Um, what about the fact that very little cooking or eating goes on in a “guy’s” kitchen? I mean honestly, take a house with mom, dad, and four kids, and compare the home-cooked (or at least home-opened) food consumption to a unmarried man’s home. I think that has a lot more to do with multiplying bacteria than a bleach scrub-down does.

Then I read a study that said, gasp, making your bed will give it mold and dust mites! Because if you make your bed right after you hop out of it, the moisture will not dry out. But never making it is more conducive to evaporation, because the sheets are not pulled tight.

Again, blink, blink.

Yes, and if you ball up a wet towel and throw it in your car trunk for a week it will mildew. Hell-o! We all know to throw the covers back after we get out of bed so it will air, do we not? We also all change our sheets once a week, correct? Well, perhaps not all of us. But the point is the answer to mold and mites is not to skip making the bed. It’s just good housekeeping and common sense, you dorks.
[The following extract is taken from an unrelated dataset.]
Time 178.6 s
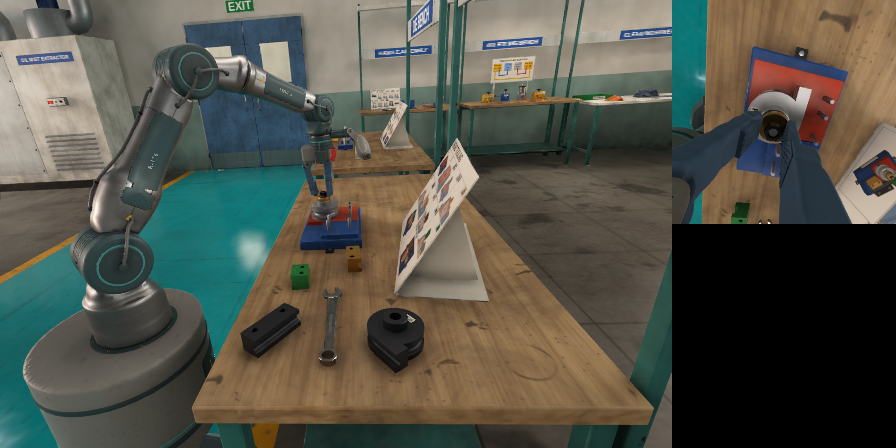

A long time ago I read a fascinating story about an ancient document that is in code. No one has ever been able to deciper it. Scientists have run tests, scholars have studied it, cryptographers have beaten their heads against it. And then this guy comes along, and says, “What if it’s a fake? A really old fake, but fake nonetheless? What if it’s not a great mystery, but a fraud?”

And these people, these so intelliegent people, these wonderful, hardworking, smart people, had never once thought of that.

Lesson of the day?

Let’s all try and see past the end of our nose, folks.